Mark 8:33

‘“you have in mind not the things of God,
but the things of men.”’
(Mark 8:33)

It’s easy to fall into the trap of seeing things from a worldly perspective, even as Christians, not fully grasping the truth, seeing only what we want to see – half truths. That was Peter and the other disciples’ problem here, which prompted this necessary rebuke from Jesus.

Our Lord had been explaining to them that ‘the Son of Man must suffer many things, and be rejected by the elders, the chief priests, and the scribes, and be killed, and after three days rise again’(Mark 8:31). Unlike later, at this stage the disciples clearly had no idea that Jesus had to become this ‘atoning sacrifice’(1 John 4:10), then rise again, to make a ‘“way”’(John 14:6) for us back to the Father. So rather unwisely Peter ‘began to rebuke’(Mark 8:32) Jesus!

The disciples had come a long way in their journey of faith, but just like us had such blind spots. They had already ‘left’(Mark 1:18&10:28) everything to follow Jesus, and only a few verses earlier Peter had identified Him as ‘“the Christ”’(Mark 8:29), i.e. the anointed one, the Messiah. They likely expected this to mean an ‘Anointed… “King”’(Psalm 2:2-6), a ‘“son”’(Psalm 2:7) of God, who would be given ‘the nations’(Psalm 2:8), described elsewhere as ‘“one like a son of man”’(Daniel 7:13), who would be given ‘“glory, and a kingdom”’(Daniel 7:14), which would involve ‘“all the peoples, nations, and languages”’(Daniel 7:14) and become ‘“an everlasting dominion”’(Daniel 7:14) the kingdom of ‘“‘the saints of the Most High’”’(Daniel 7:27). However, somehow they’d missed out the more difficult bits, and the ‘suffering… servant’(Isaiah 53:3-11) element found in other prophesies, failing to grasp that Jesus’ Kingdom would not be ‘“of this world”’(John 18:36).

Interestingly, despite Jesus explaining several times about these ‘things that were going to happen to Him’(Mark 10:32), they still ‘didn’t understand’(Mark 9:32), instead arguing, in a worldly manner, about things like which of them would be ‘the greatest’(Mark 9:34) and angling to ‘become first’(Mark 10:44). We, like them, might similarly struggle to accept God’s ways or plans, especially if they don’t fit with our preconceived ideas, so we must beware.

Wisdom is looking to Him who sees everything clearly, including right through our blinkered worldliness, even to the depths of its root cause. Such insight led Jesus here to begin His rebuke with ‘“Get behind me, Satan”’(Mark 8:33)! Sometimes such incisive, even cutting remarks are necessary and should be welcomed, especially from our Lord. He continues the same work in us today, through His Spirit applying His Word, which is ‘sharper than any two-edged sword… able to discern the thoughts and intentions of the heart’(Hebrews 4:12).
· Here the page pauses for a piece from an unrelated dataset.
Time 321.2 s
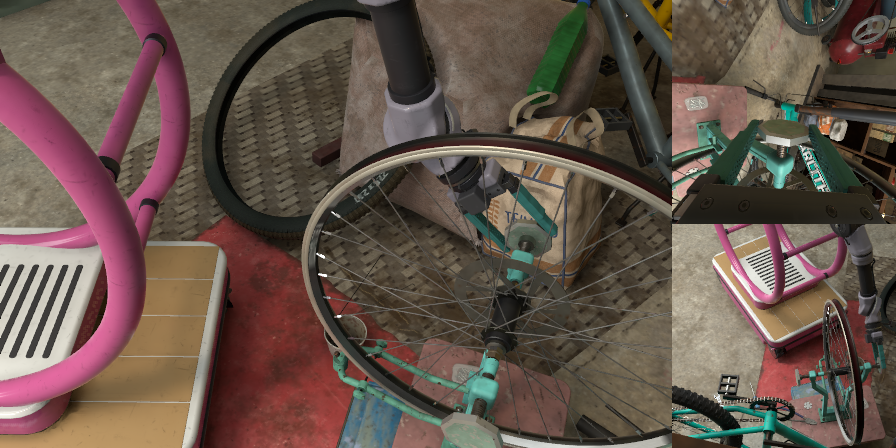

We might flinch and recoil initially, but wisdom is to draw closer, like Peter, asking where else ‘“would we go? You have the words of eternal life. We have come to believe and know that you are the Christ, the Son of the living God”’(John 6:68-69).

There we’ll be taught to see God’s ways and plans more clearly: ‘“Whoever wants to come after me, let him deny himself, and take up his cross, and follow me”’(Mark 8:34) and “If any man wants to be first, he shall be last of all, and servant of all”(Mark 9:35) for ‘“the Son of Man also came not to be served, but to serve, and to give His life as a ransom for many”’(Mark 10:45). As Paul put it later: ‘Don’t be conformed to this world, but be transformed by the renewing of your mind, so that you may prove what is the good, well-pleasing, and perfect will of God’(Romans 12:2), which is ‘to present your bodies a living sacrifice, holy, acceptable to God, which is your spiritual service’(Romans 12:1). Likewise, we’ll learn to stand with Jesus and cry out ‘“Get behind me, Satan!”’(Matthew 4:10), when lured by the tempting ways of this world.

However, although the disciples struggled to see and understand these things initially, as might we, they had better glimpsed our journey’s end. Paul saw and summed up the whole route beautifully, when he wrote to the Philippians: ‘Have this in your mind, which was also in Christ Jesus, who… didn’t consider equality with God a thing to be grasped, but… taking the form of a servant… in human form… humbled Himself… to the point of death… the cross. Therefore God… highly exalted Him… that at the name of Jesus every knee should bow… and… every tongue… confess… Jesus Christ is Lord’(Philippians 2:5-11). That’s how to have in mind ‘not the things of man, but the things of God’, following Him, so ending well, in His glorious Kingdom, forever.